(11 September 2023)
New grant! KnowLab is awarded £649,218 by MRC for Quantifying and Mitigating Bias affecting and induced by AI in Medicine!
Artificial Intelligence (AI) has demonstrated exciting potential in improving healthcare. However, these technologies come with a big caveat. They do not work effectively for minority groups. A recent study published in Science shows a widely used AI tool in the US concludes Black patients are healthier than equally sick Whites. Using this tool, a health system would favour White people when allocating resources, such as hospital beds. AI models like this would do more harm than good for health equity. Funded by Medical Research Council, KnowLab is leading a 30-month research project focusing on using data science and machine learning to quantify and mitigate data embedded and AI induced bias and inequality. Clearly, this is a challenge too grand to be tackled by a single institute. We will be working closely with BHF Data Science Centre, University of Edinburgh, University of Birmingham, Nanjing Medical University (China), and wider communities including Health Dat Research UK, the Alan Turing Institute and beyond.
Check the Project Page at UKRI
(23 July 2023)
Hard exudate plays an important role in grading diabetic retinopathy (DR) as a critical indicator. Therefore, the accurate segmentation of hard exudates is of clinical importance. However, the percentage of hard exudates in the whole fundus image is relatively small, and their shapes are often irregular and the contrasts are usually not high enough. Hence, they are prone to misclassifications e.g., misclassified as part of the optic disc structure or cotton wool spots, which results in the low segmentation accuracy and efficiency. This paper proposes a novel neural network RMCA U-net to accurately segmentation hard exudate in fundus images. The network features a U-shape framework combined with a residual structure to obtain the subtle features of hard exudate. A multi-scale feature fusion (MSFF) module and an improved channel attention (CA) module are designed and involved to effectively segmentation sparse small lesions. The proposed method in this paper has been trained and evaluated on three data sets - IDRID, Kaggle and one local data set. Experiments are shown and indicate that RMCA U-net of this paper is superior to the other convolutional neural networks. The method in this paper is increased by 6% higher in PR-MAP than U-net on the IDRID dataset, increased by 10% in Recall than U-net on the Kaggle dataset and increased by 20% in F1-score than U-net on the local dataset.
Read it at DOI:10.1016/j.eswa.2023.120987
(15 July 2023)
This paper presents our contribution to the RadSum23 shared task organized as part of the BioNLP 2023. We compared state-of-the-art generative language models in generating high-quality summaries from radiology reports. A two-stage fine-tuning approach was introduced for utilizing knowledge learnt from different datasets. We evaluated the performance of our method using a variety of metrics, including BLEU, ROUGE, bertscore, CheXbert, and RadGraph. Our results revealed the potentials of different models in summarizing radiology reports and demonstrated the effectiveness of the two-stage fine-tuning approach. We also discussed the limitations and future directions of our work, highlighting the need for better understanding the architecture design’s effect and optimal way of fine-tuning accordingly in automatic clinical summarizations.
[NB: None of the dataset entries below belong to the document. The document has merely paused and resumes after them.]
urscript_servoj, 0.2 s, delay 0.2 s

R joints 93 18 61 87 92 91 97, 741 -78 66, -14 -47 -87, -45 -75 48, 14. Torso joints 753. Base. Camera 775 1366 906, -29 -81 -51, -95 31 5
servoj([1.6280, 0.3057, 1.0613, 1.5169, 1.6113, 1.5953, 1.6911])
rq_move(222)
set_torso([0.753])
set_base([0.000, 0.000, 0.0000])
Read it at DOI:10.18653/v1/2023.bionlp-1.54
(5 May 2023)
Ontology-driven and weakly supervised rare disease identification from clinical notes published on BMC Medical Informatics and Decision Making
Superb work from Dr Hong Dong and colleagues, demonstrating how weak supervised NLP + Ontology techniques can greatly facilitate the identification of rare disease mentions from electronic health records with >90% accuracy. This uses training data that need no human annotations!
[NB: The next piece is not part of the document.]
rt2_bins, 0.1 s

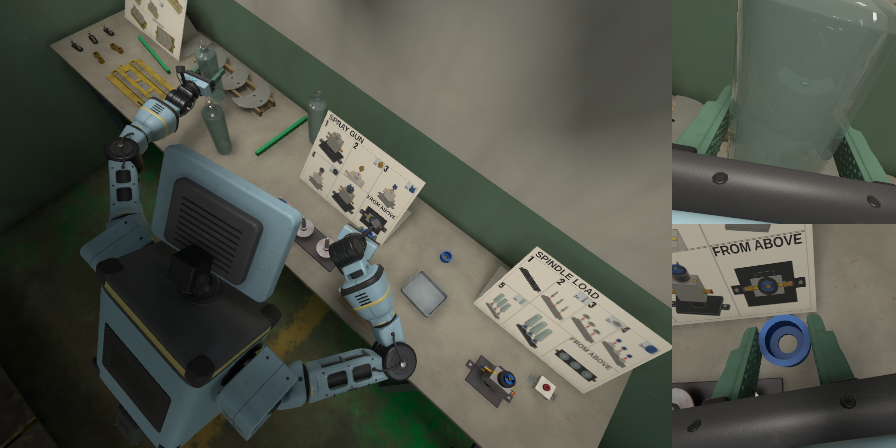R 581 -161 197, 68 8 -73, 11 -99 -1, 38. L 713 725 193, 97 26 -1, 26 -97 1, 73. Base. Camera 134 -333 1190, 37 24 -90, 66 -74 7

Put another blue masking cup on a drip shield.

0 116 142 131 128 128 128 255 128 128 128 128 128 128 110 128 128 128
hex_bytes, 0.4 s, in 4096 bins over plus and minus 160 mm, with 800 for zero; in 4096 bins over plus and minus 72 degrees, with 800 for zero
Read it at DOI:10.1186/s12911-023-02181-9
(5 May 2023)
New paper titled Prediction of disease comorbidity using explainable artificial intelligence and machine learning techniques - A systematic review published on International Journal of Medical Informatics
Mohanad M. Alsaleh - a PhD student at UCL - did a great systematic review on explainable AI methods for predicting comorbidity from electronic health records. It finds “(a) The use of explainable artificial intelligence (XAI) can improve predictions of comorbidities by providing a transparent understanding of the reasoning behind predictions and helping healthcare providers make informed decisions. (b) There is a great potential to uncover novel disease associations and better understand the mechanisms of diseases by integrating genetic and electronic health record (EHR) data, leading to improved quality of care and earlier diagnoses. (c) The use of AI in healthcare can improve patient outcomes and reduce healthcare costs by identifying disease risks and making personalised treatment plans.”
Read it at DOI:10.1016/j.ijmedinf.2023.105088
Derive insights from health data using knowledge graph technologies
This article describes how knowledge graph technologies
can help with health data science, particularly on free-text electronic health records.
Why bother using free-text clinical notes for research or patient care?
Alright, in general, we know a significant proportion of the world’s data is in an unstructured format like news articles, Tweets and blogs. Some say 80% of our data is unstructured, while others estimate even more.